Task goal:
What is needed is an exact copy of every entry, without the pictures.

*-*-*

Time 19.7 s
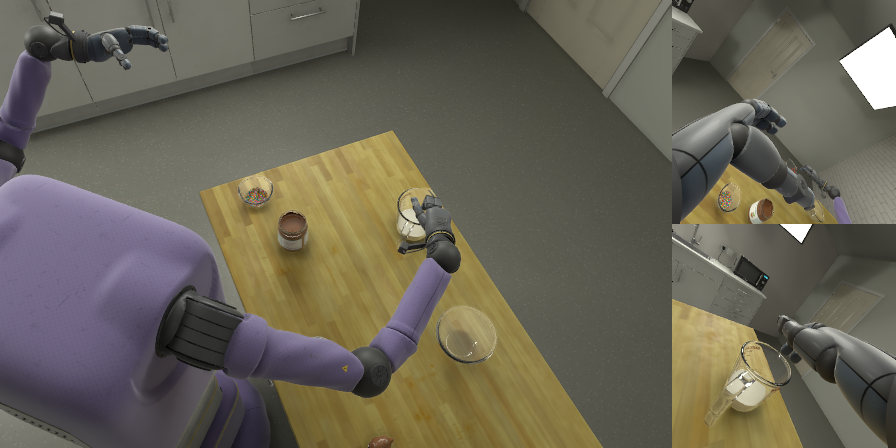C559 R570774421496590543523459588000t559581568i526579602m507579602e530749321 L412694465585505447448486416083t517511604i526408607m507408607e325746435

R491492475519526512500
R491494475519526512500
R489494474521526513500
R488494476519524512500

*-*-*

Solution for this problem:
Time 19.7 s
C559 R570774421496590543523459588000t559581568i526579602m507579602e530749321 L412694465585505447448486416083t517511604i526408607m507408607e325746435

R491492475519526512500
R491494475519526512500
R489494474521526513500
R488494476519524512500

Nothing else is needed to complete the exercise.